Jolie Hoyt is a good Southern girl living in Hendrix, a small Florida Panhandle town. All too aware of her family’s closet full of secrets and long-held distrust of outsiders, Jolie throws caution to the wind when she meets Sam Lense, a Jewish anthropology student from Miami, who is in town to study the ethnic makeup of the region.
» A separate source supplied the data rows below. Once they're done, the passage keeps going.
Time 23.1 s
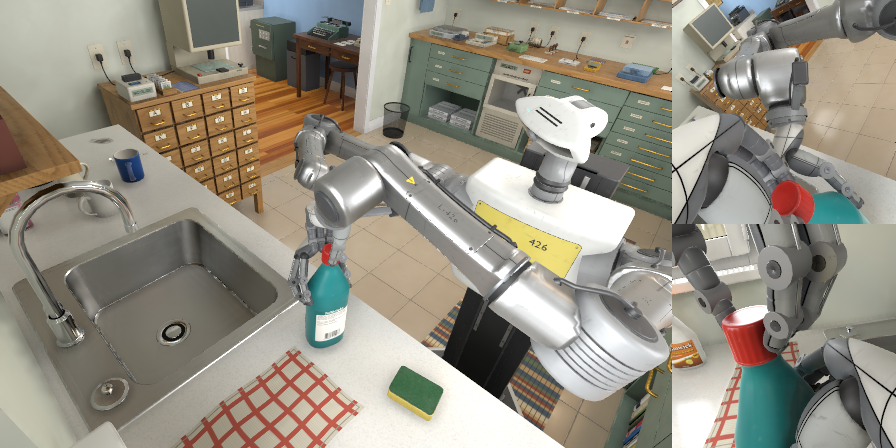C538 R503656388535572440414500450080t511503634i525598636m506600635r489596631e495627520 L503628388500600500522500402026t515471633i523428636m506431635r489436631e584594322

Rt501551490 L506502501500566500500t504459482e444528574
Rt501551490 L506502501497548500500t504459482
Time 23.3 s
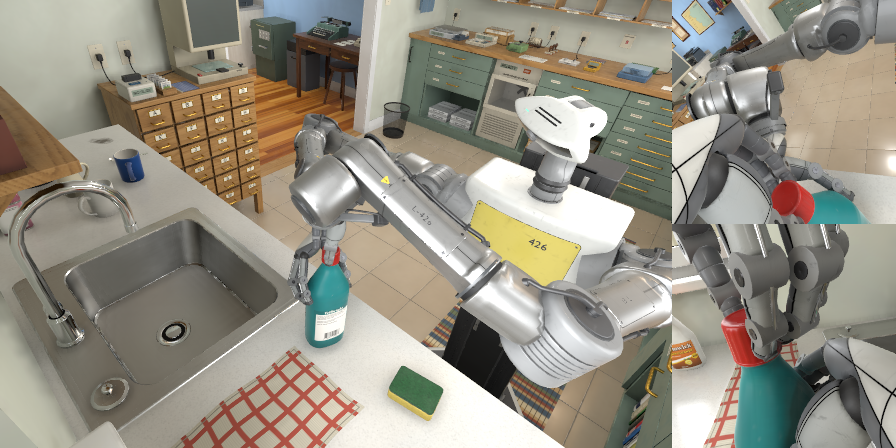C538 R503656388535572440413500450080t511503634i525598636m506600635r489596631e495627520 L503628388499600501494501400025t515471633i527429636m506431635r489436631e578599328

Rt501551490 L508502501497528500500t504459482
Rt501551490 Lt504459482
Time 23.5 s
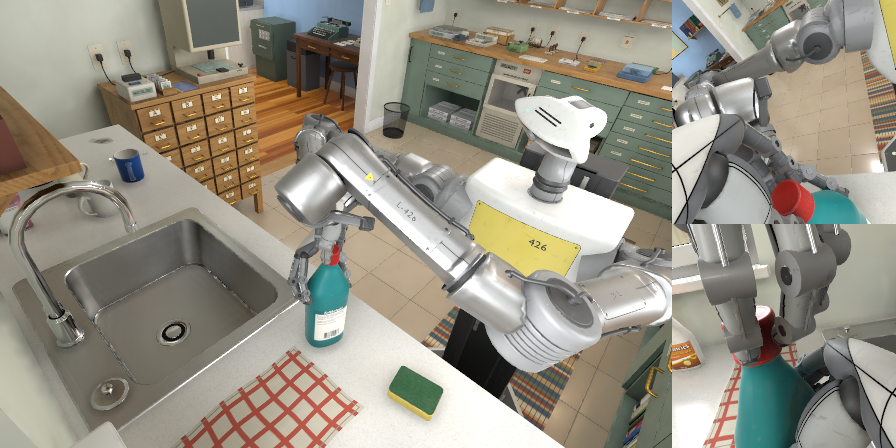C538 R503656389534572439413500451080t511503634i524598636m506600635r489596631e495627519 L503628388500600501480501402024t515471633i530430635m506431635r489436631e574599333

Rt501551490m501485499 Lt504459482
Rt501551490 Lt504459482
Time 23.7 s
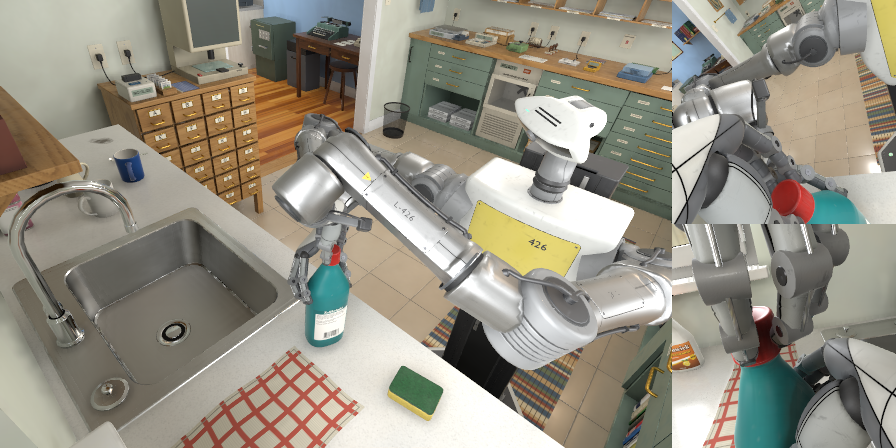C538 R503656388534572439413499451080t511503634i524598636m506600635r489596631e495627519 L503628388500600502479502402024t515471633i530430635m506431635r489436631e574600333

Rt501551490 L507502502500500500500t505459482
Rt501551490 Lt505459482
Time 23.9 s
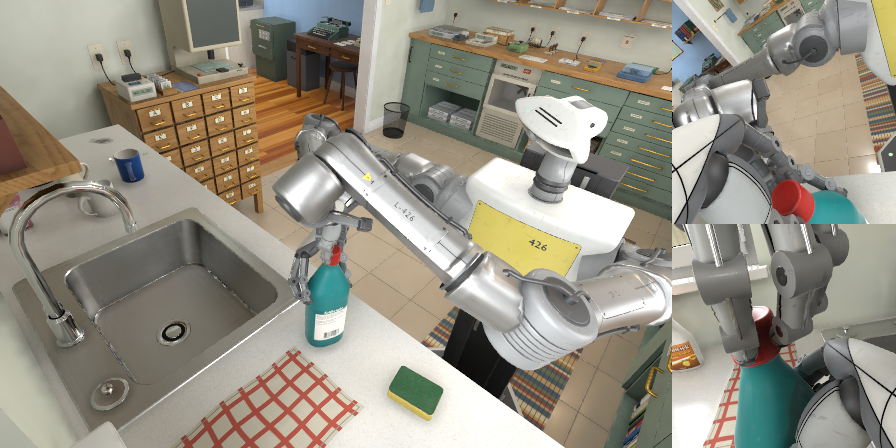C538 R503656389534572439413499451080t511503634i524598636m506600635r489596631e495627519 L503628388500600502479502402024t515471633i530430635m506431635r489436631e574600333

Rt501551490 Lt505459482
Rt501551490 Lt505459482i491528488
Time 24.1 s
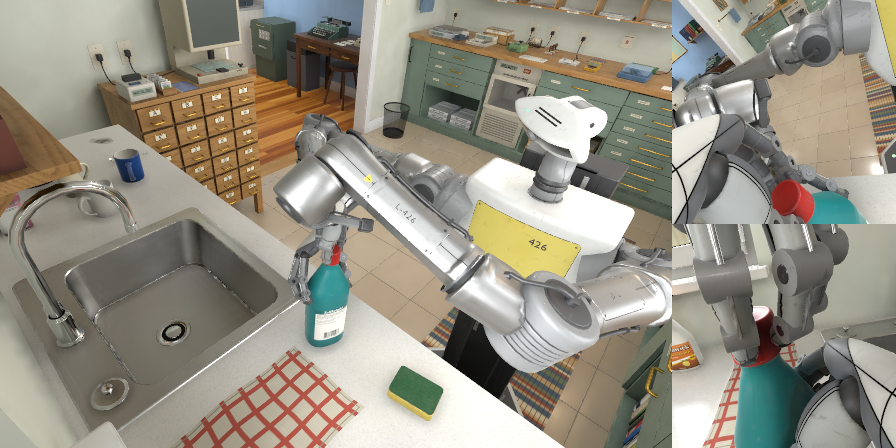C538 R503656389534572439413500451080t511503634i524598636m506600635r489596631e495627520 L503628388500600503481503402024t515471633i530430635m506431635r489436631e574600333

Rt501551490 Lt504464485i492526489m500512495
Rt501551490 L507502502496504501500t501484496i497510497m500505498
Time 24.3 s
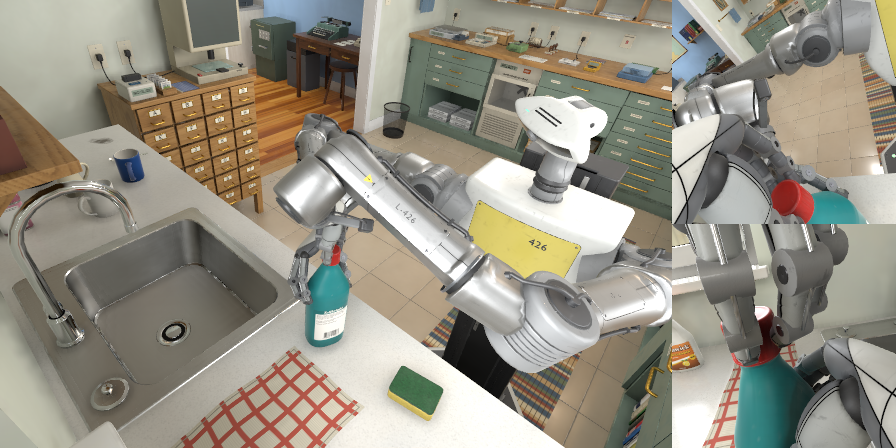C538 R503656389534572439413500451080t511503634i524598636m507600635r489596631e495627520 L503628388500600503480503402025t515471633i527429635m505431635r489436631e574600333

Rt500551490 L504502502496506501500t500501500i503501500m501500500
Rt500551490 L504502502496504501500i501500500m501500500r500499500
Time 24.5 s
Jolie and Sam fall recklessly in love, but their affair ends abruptly when Sam is discovered to have pried too deeply into Hendrix’s dark racial history and he becomes the latest victim in a long tradition of small-town violence. Twelve years later, Jolie and Sam are forced to revisit the unresolved issues of their young love and finally shed light on the ugly history of Jolie’s hometown. A complex and compulsively readable Southern saga, American Ghost is a richly woven exploration of how the events of our past haunt our present.
PUBLISHERS WEEKLY
In her fourth novel (after The Schooling of Claybird Catts), Owens takes on an ugly subject and largely succeeds with an engrossing story. Based on the last reported lynching in America, Owens relocates the history to a tiny Florida town, where, in 1938, Henry Kite, a black man, was lynched after shooting a Jewish storekeeper. Decades later, the storekeeper's great-grandson, Sam, a graduate student in anthropology, arrives to investigate the lynching. Things get complicated when he falls for Jolie, a Pentecostal preacher's daughter whose family are thought of as "inbred hillbillies." In the town of Hendrix, everyone knows everything, and tongues wag over Jolie's catching herself a "rich Jew." Then, while hunting with her brothers, Sam is shot. As he recuperates, Jolie flees, believing he was only using her for the investigation. The two don't meet again until a decade later when another investigator becomes interested in the lynching. A thwarted romance set against the backdrop of a town's difficult history, this story showcases Owens's talent for characterization and her ability to make settings come alive, but her choice to write dialogue in dialect sounds too much like something we've heard before.